So far I have argued that, in Principles of Social Reconstruction, Russell at least dallies with the view that the way of life he believes in is the one which the id will adopt once it is freed from the corrupting influences of superstition and indoctrination. But, for all his lauding of “impulses”, his “principle of growth within” is not quite Freud’s id. Sometimes at least he seems to be putting forward the more moderate view that his version of the good life is the one that will result if the demands of the id are modified by nothing but the demands of reality. This gives us ample ground for rejecting superstition; and indoctrination, too, so far as it is unsupported by valid argument. Moreover, it provides justification for the scientific outlook, and the open, enquiring attitude of mind, which is necessary if we are to know what the reality-principle really does enjoin upon us.

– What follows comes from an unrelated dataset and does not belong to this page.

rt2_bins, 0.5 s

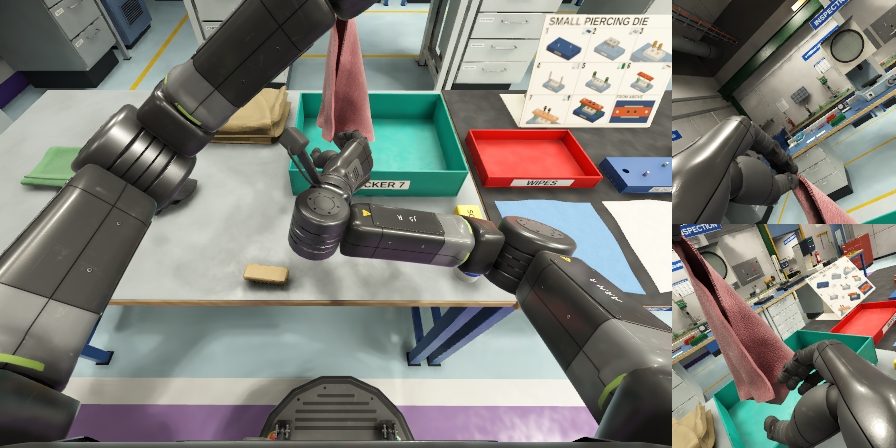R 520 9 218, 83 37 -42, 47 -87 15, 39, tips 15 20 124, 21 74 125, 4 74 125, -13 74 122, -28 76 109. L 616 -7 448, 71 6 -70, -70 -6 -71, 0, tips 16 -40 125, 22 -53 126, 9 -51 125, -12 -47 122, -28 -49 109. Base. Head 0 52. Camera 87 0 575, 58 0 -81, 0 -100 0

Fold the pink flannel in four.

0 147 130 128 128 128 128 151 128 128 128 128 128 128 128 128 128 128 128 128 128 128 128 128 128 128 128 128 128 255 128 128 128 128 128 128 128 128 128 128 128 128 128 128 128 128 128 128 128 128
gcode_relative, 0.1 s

A rational morality will, on this view, take the maximum possible satisfaction of desire as its aim. It will recognize the need to suppress some impulses: when they conflict with too many others, or when the nature of the external world (including the demands of other men) makes their realization impossible; but it will also recognize, more fully than the earlier utilitarians did, that the suppression of impulse is a very potent source of misery. And for that reason the alleged demands of the external world must be scrutinized very carefully. Many of the alleged facts which have been advanced in the past as reasons for repressing impulse can be shown not to be facts at all. And many of the restrictions imposed by other men can be shown to be quite unnecessary for the happiness of those men.
All this fits in well enough, up to a point, with Russell’s beliefs: with his advocacy of tolerance and freedom, his impatience with asceticism considered as an end in itself. Certainly it is much more in accordance with his whole-hearted belief in reason than the other view we have been considering. But it is doubtful if he is really prepared to accept all its implications. For one of Russell’s fundamental beliefs is that we ought to desire the good life for others as well as for ourselves; and the view we are considering does not really justify this belief. The tolerance and freedom it justifies is, after all, tolerance and freedom for oneself, not necessarily for other people. It is true that we must, in accordance with the reality principle, pay attention to other men’s search for happiness as well as our own; but only so far as they will make things unpleasant for us if we don’t. For the only rational ground we have found for action is still the satisfaction of desire: our own desire, not anyone else’s.
We are, in short, back with Hobbes. We might, indeed, call this theory Freudian Hobbism. And the Hobbist belief that most people have found most objectionable is precisely this one: that there is no good reason to consider other people’s happiness unless it affects our own. It is, of course, arguable that Hobbes is right about this; and it may even be said that Freud’s discoveries about the super-ego explain why we are so reluctant to believe that he is right. For the superego is essentially a means by which the demands of society are impressed upon us so that they become “internalized”, part of ourselves. This means that we feel guilty if we entertain any beliefs likely to undermine their influence; for it is the super-ego which, in Freud’s system, plays the important role of censor. It is easy to see, then, why it should censor the view that the happiness of other men is not important in its own right. Nevertheless, if we are to submit the dictates of the super-ego to rational criticism, it is hard to see what reason there can be for considering the interests of other men except that advanced by Hobbes.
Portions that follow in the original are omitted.